Most home solar is financed with loans of roughly 20 years that homeowners pay off in part with the savings on their electric bills. The loans are bundled together and sold off to investors as asset-backed securities, much like car and credit-card loans. Sunnova makes money after the investors get paid and is responsible for operating the roughly 100,000 home systems backing up this project.
Historically, credit-rating firms and investors have viewed solar loans to consumers with lower credit ratings as too risky based on data tied to other consumer products such as credit-card loans. Sunnova and the government aim to change that view and say data show that solar loans are safer than those other products.
The government is guaranteeing that investors in the senior part of the deal will be paid up to $3 billion so Sunnova can finance the package. The remaining roughly $300 million isn’t guaranteed.
It is one of the first times the Energy Department has used a guarantee like this and could pave the way for similar guarantees tied to smaller devices such as electric-car chargers, said Jigar Shah, the director of the Loan Programs Office. Mr. Shah helped pioneer home-solar financing as the founder of SunEdison.
Each solar installation will also include software that tracks energy consumption and lets customers reduce usage when electricity demand is high or sell their excess energy back to utilities in certain markets.
The software is intended to turn homes and businesses into virtual power plants, or VPPs. Managing power consumptionis seen as critical as electricity demand rises to power car chargers and other devices.

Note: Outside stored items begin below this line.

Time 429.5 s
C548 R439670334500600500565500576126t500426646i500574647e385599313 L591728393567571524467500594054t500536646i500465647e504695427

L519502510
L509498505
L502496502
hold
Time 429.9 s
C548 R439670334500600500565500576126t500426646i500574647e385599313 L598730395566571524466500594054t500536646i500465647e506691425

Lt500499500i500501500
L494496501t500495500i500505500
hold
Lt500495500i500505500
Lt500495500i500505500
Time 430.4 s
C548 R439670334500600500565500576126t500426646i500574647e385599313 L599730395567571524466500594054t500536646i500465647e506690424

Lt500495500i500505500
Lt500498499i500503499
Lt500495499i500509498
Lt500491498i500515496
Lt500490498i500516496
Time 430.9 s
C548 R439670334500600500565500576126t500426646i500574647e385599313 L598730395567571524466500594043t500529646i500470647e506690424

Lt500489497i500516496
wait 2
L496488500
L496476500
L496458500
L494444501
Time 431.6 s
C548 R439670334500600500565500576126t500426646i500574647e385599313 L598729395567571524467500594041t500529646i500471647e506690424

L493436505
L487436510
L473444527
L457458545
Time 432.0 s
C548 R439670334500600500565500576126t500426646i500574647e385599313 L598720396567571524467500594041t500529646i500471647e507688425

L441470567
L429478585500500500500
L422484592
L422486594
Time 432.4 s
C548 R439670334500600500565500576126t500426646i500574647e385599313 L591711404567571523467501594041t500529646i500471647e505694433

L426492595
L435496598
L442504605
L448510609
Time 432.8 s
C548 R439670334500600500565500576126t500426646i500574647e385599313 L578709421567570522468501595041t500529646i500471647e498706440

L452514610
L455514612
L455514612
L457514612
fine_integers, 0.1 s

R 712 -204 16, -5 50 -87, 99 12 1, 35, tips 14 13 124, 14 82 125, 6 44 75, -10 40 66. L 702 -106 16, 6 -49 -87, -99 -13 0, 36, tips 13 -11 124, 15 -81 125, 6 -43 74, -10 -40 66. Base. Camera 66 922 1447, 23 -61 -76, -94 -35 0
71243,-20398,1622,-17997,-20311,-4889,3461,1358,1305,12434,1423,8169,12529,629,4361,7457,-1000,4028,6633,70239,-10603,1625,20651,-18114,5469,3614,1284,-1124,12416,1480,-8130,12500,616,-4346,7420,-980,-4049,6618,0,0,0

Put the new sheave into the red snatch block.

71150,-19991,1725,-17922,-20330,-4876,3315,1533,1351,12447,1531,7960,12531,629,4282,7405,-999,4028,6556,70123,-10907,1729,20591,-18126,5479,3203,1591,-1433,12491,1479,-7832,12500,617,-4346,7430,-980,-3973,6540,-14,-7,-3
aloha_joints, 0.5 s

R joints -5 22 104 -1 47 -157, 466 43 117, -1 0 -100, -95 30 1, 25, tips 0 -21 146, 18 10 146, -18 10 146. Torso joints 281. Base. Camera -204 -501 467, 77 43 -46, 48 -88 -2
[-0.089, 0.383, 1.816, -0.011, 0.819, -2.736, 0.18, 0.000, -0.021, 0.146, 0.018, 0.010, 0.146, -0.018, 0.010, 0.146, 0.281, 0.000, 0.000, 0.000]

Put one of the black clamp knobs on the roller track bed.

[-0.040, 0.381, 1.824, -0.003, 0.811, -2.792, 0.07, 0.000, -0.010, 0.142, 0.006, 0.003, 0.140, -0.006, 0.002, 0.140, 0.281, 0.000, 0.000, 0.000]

“Consumers want this service,” Mr. Shah said. “We see a huge change in the core business models of these large solar plus storage companies to recognize that.” The commitment is his office’s first for VPPs.
Founded in 2005, the Loan Programs Office funded large-scale solar projects and Tesla Inc. in its early days. It also backed solar startup Solyndra, which went bankrupt more than a decade ago and became a political lightning rod.
The office was largely dormant during the Trump administration but has announced billions of dollars in commitments to industries from clean hydrogen to battery materials since Mr. Shah took over in 2021. It has more firepower under the new climate law known as the Inflation Reduction Act.
The office’s commitments aren’t final. Both sides have to reach a more detailed agreement with certain conditions met for deals to go through.